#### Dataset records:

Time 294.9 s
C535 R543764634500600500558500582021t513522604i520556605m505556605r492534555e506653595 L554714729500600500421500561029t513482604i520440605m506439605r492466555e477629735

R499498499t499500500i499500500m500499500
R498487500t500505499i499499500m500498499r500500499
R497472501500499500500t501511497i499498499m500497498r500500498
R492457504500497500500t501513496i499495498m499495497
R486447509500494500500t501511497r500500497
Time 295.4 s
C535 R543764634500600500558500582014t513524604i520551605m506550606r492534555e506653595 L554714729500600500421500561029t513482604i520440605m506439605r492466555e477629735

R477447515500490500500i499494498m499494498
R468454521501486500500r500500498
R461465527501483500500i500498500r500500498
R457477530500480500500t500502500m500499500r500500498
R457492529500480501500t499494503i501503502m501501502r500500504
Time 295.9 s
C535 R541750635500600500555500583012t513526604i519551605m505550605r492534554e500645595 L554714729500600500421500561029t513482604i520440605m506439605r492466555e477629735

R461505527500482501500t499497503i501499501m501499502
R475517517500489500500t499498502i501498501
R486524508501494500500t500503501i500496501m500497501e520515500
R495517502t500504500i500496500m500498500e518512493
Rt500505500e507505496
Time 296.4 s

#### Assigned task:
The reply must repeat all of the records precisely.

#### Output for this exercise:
Time 294.9 s
C535 R543764634500600500558500582021t513522604i520556605m505556605r492534555e506653595 L554714729500600500421500561029t513482604i520440605m506439605r492466555e477629735

R499498499t499500500i499500500m500499500
R498487500t500505499i499499500m500498499r500500499
R497472501500499500500t501511497i499498499m500497498r500500498
R492457504500497500500t501513496i499495498m499495497
R486447509500494500500t501511497r500500497
Time 295.4 s
C535 R543764634500600500558500582014t513524604i520551605m506550606r492534555e506653595 L554714729500600500421500561029t513482604i520440605m506439605r492466555e477629735

R477447515500490500500i499494498m499494498
R468454521501486500500r500500498
R461465527501483500500i500498500r500500498
R457477530500480500500t500502500m500499500r500500498
R457492529500480501500t499494503i501503502m501501502r500500504
Time 295.9 s
C535 R541750635500600500555500583012t513526604i519551605m505550605r492534554e500645595 L554714729500600500421500561029t513482604i520440605m506439605r492466555e477629735

R461505527500482501500t499497503i501499501m501499502
R475517517500489500500t499498502i501498501
R486524508501494500500t500503501i500496501m500497501e520515500
R495517502t500504500i500496500m500498500e518512493
Rt500505500e507505496
Time 296.4 s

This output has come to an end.